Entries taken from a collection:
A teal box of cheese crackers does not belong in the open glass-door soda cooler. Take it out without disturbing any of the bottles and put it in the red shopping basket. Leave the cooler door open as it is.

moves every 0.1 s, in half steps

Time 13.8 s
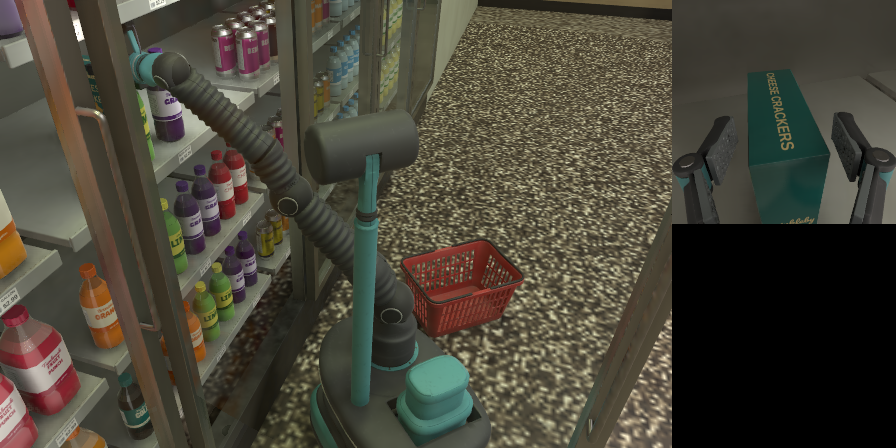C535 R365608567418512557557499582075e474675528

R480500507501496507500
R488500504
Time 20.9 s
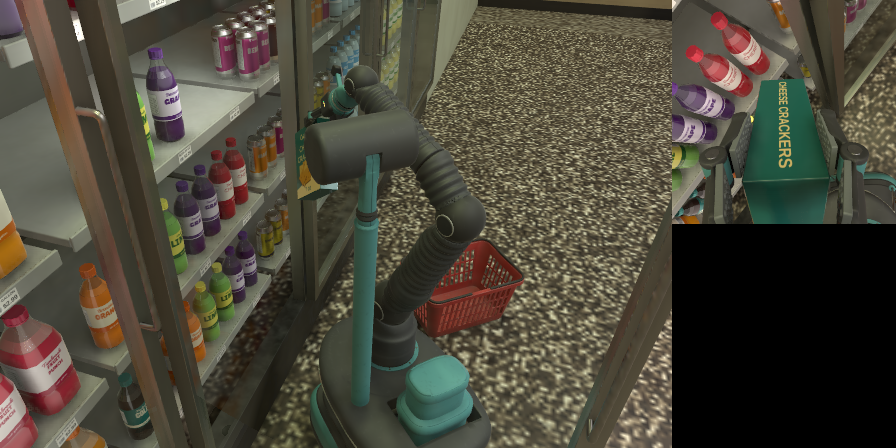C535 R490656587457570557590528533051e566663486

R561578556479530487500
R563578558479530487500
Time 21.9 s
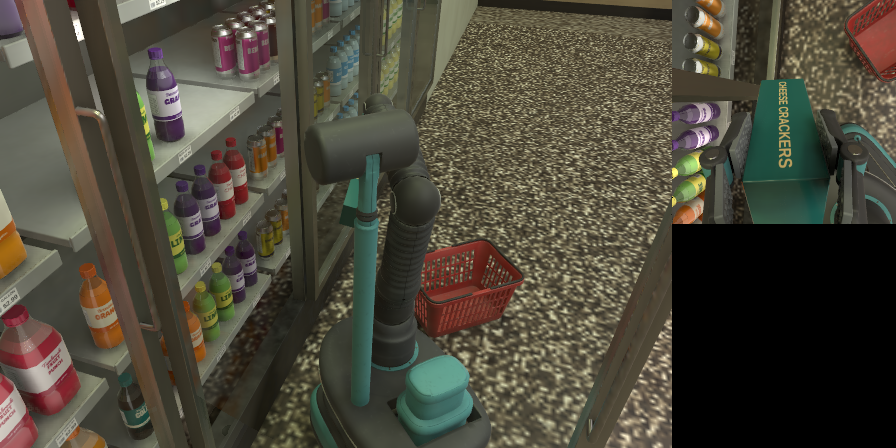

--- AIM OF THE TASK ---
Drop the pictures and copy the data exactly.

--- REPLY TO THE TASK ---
A teal box of cheese crackers does not belong in the open glass-door soda cooler. Take it out without disturbing any of the bottles and put it in the red shopping basket. Leave the cooler door open as it is.

moves every 0.1 s, in half steps

Time 13.8 s
C535 R365608567418512557557499582075e474675528

R480500507501496507500
R488500504
Time 20.9 s
C535 R490656587457570557590528533051e566663486

R561578556479530487500
R563578558479530487500
Time 21.9 s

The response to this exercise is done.